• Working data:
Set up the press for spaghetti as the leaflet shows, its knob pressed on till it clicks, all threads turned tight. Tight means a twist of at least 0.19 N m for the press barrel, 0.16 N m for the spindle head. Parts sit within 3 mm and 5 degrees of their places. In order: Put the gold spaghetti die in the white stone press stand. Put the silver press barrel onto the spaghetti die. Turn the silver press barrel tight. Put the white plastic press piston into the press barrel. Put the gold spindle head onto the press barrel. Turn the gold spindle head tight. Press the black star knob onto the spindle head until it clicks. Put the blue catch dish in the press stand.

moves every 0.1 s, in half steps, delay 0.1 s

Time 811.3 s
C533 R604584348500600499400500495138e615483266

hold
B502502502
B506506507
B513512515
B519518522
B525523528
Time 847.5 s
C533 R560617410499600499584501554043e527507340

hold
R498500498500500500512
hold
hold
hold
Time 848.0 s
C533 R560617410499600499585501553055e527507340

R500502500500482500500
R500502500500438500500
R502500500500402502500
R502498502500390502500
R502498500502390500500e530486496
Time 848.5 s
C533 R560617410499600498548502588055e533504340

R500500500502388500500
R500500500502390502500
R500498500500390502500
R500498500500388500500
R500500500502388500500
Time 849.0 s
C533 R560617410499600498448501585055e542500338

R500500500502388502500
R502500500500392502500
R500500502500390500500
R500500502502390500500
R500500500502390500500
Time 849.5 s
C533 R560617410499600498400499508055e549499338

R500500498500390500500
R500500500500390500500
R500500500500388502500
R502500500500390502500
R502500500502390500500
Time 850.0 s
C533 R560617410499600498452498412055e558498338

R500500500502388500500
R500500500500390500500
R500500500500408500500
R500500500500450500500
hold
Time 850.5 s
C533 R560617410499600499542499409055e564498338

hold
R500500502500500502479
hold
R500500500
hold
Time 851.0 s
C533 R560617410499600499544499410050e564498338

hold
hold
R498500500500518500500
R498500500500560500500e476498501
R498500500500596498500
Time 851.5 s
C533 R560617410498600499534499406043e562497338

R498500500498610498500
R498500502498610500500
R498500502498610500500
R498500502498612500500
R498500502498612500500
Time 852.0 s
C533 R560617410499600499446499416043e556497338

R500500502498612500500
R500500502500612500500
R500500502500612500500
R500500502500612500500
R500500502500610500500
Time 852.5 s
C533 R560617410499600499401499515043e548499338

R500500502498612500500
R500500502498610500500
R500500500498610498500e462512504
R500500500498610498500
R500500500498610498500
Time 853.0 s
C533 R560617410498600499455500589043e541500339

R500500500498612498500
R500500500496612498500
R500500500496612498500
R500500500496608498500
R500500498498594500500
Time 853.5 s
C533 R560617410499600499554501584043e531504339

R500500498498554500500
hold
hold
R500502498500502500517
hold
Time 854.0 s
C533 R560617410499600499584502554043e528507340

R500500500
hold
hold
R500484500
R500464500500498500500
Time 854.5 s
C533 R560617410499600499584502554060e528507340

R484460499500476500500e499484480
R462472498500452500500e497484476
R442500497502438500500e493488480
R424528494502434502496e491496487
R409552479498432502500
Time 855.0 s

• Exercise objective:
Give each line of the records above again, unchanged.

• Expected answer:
Set up the press for spaghetti as the leaflet shows, its knob pressed on till it clicks, all threads turned tight. Tight means a twist of at least 0.19 N m for the press barrel, 0.16 N m for the spindle head. Parts sit within 3 mm and 5 degrees of their places. In order: Put the gold spaghetti die in the white stone press stand. Put the silver press barrel onto the spaghetti die. Turn the silver press barrel tight. Put the white plastic press piston into the press barrel. Put the gold spindle head onto the press barrel. Turn the gold spindle head tight. Press the black star knob onto the spindle head until it clicks. Put the blue catch dish in the press stand.

moves every 0.1 s, in half steps, delay 0.1 s

Time 811.3 s
C533 R604584348500600499400500495138e615483266

hold
B502502502
B506506507
B513512515
B519518522
B525523528
Time 847.5 s
C533 R560617410499600499584501554043e527507340

hold
R498500498500500500512
hold
hold
hold
Time 848.0 s
C533 R560617410499600499585501553055e527507340

R500502500500482500500
R500502500500438500500
R502500500500402502500
R502498502500390502500
R502498500502390500500e530486496
Time 848.5 s
C533 R560617410499600498548502588055e533504340

R500500500502388500500
R500500500502390502500
R500498500500390502500
R500498500500388500500
R500500500502388500500
Time 849.0 s
C533 R560617410499600498448501585055e542500338

R500500500502388502500
R502500500500392502500
R500500502500390500500
R500500502502390500500
R500500500502390500500
Time 849.5 s
C533 R560617410499600498400499508055e549499338

R500500498500390500500
R500500500500390500500
R500500500500388502500
R502500500500390502500
R502500500502390500500
Time 850.0 s
C533 R560617410499600498452498412055e558498338

R500500500502388500500
R500500500500390500500
R500500500500408500500
R500500500500450500500
hold
Time 850.5 s
C533 R560617410499600499542499409055e564498338

hold
R500500502500500502479
hold
R500500500
hold
Time 851.0 s
C533 R560617410499600499544499410050e564498338

hold
hold
R498500500500518500500
R498500500500560500500e476498501
R498500500500596498500
Time 851.5 s
C533 R560617410498600499534499406043e562497338

R498500500498610498500
R498500502498610500500
R498500502498610500500
R498500502498612500500
R498500502498612500500
Time 852.0 s
C533 R560617410499600499446499416043e556497338

R500500502498612500500
R500500502500612500500
R500500502500612500500
R500500502500612500500
R500500502500610500500
Time 852.5 s
C533 R560617410499600499401499515043e548499338

R500500502498612500500
R500500502498610500500
R500500500498610498500e462512504
R500500500498610498500
R500500500498610498500
Time 853.0 s
C533 R560617410498600499455500589043e541500339

R500500500498612498500
R500500500496612498500
R500500500496612498500
R500500500496608498500
R500500498498594500500
Time 853.5 s
C533 R560617410499600499554501584043e531504339

R500500498498554500500
hold
hold
R500502498500502500517
hold
Time 854.0 s
C533 R560617410499600499584502554043e528507340

R500500500
hold
hold
R500484500
R500464500500498500500
Time 854.5 s
C533 R560617410499600499584502554060e528507340

R484460499500476500500e499484480
R462472498500452500500e497484476
R442500497502438500500e493488480
R424528494502434502496e491496487
R409552479498432502500
Time 855.0 s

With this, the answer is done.